Savoir et pouvoir sont les deux grands termes de la raison collective, dont le développement progressif fait la trame de l’histoire. À l’origine des annales humaines, on trouve la magie liée étroitement et confondue d’une part avec la science commençante, d’autre part avec la maladie, sans qu’il fût possible alors de faire un départ entre les trois. La magie, comme la science, cherchait à scruter les choses et à les faire servir à son usage, et sans doute mainte fois elle a, dans ses investigations, rencontré, comme fit plus tard l’alchimie, des phénomènes curieux ou importans. À son tour, la science, peu sûre en sa doctrine, peu riche de faits, ne refusait pas une alliance que les penseurs de la Grèce furent les premiers à oser repousser.
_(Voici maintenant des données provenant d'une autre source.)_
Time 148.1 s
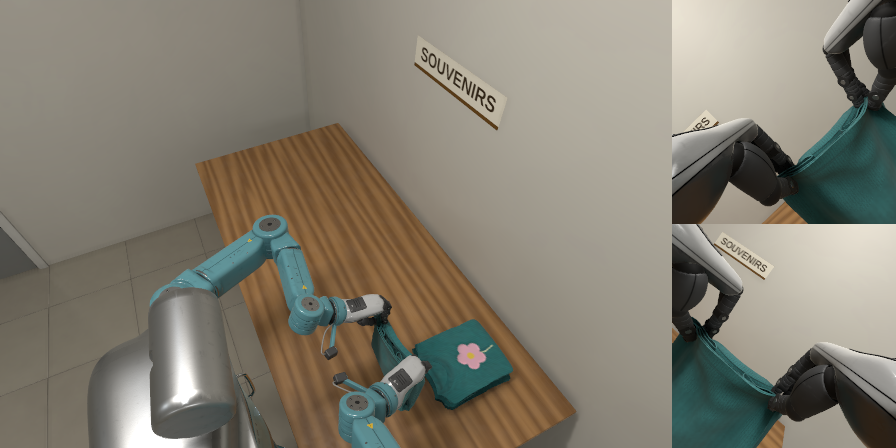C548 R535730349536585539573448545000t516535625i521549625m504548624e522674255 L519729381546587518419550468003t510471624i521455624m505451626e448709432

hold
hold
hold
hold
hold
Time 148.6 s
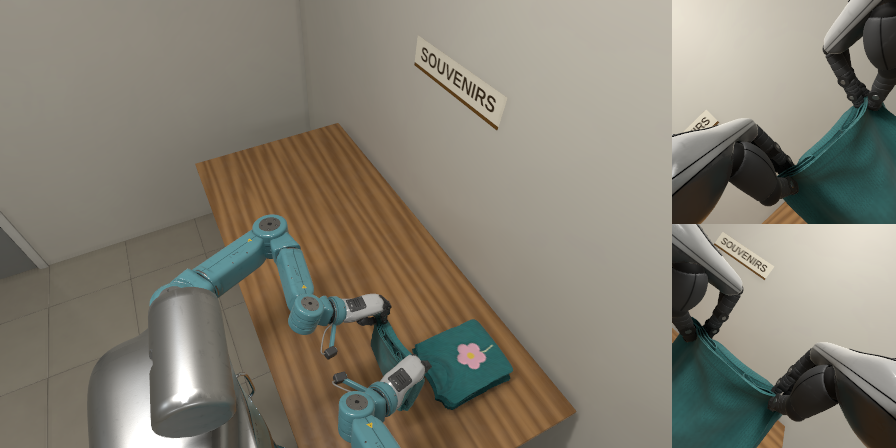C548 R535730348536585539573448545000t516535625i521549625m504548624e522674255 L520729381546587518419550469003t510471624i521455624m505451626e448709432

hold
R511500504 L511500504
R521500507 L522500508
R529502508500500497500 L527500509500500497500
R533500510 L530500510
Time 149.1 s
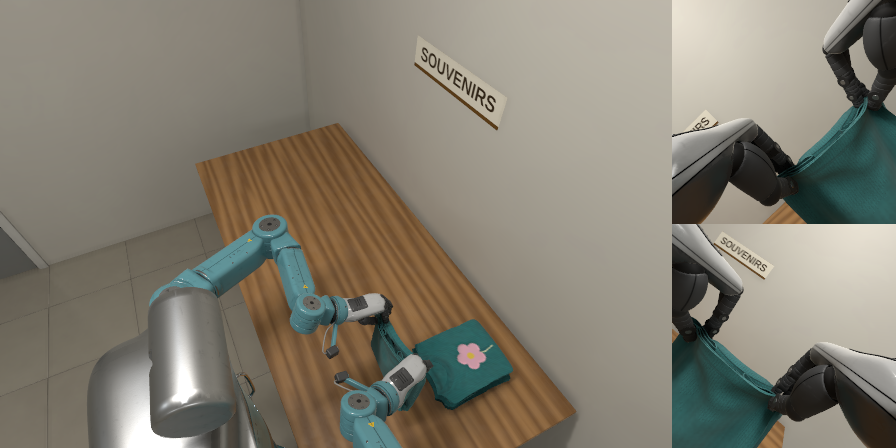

Enfin la maladie, rêvant conformément à toutes les croyances reçues, apportait une confirmation apparente à l’art occulte. Tout cela, par l’office du temps révélateur et instructeur, s’est séparé et distingué. La science, riche de faits et assurée en sa doctrine, sait qu’elle n’agit que par l’intermédiaire des propriétés des choses, propriétés où elle ne pénètre peu à peu qu’en construisant, par la main des générations successives, des théories abstraites et profondes. La magie, isolée de la science et à part de la maladie, invoquant en vain les êtres immatériels de l’espace ou les forces élémentaires de la nature, a des charmes et des formules, mais rien qui leur obéisse. La maladie, qui si longtemps lui donna certificat d’existence, reconnue sous les formes singulières qui la masquaient, ajoute à la médecine une page que l’histoire, de son côté, ne doit pas négliger.


É. LITTRÉ.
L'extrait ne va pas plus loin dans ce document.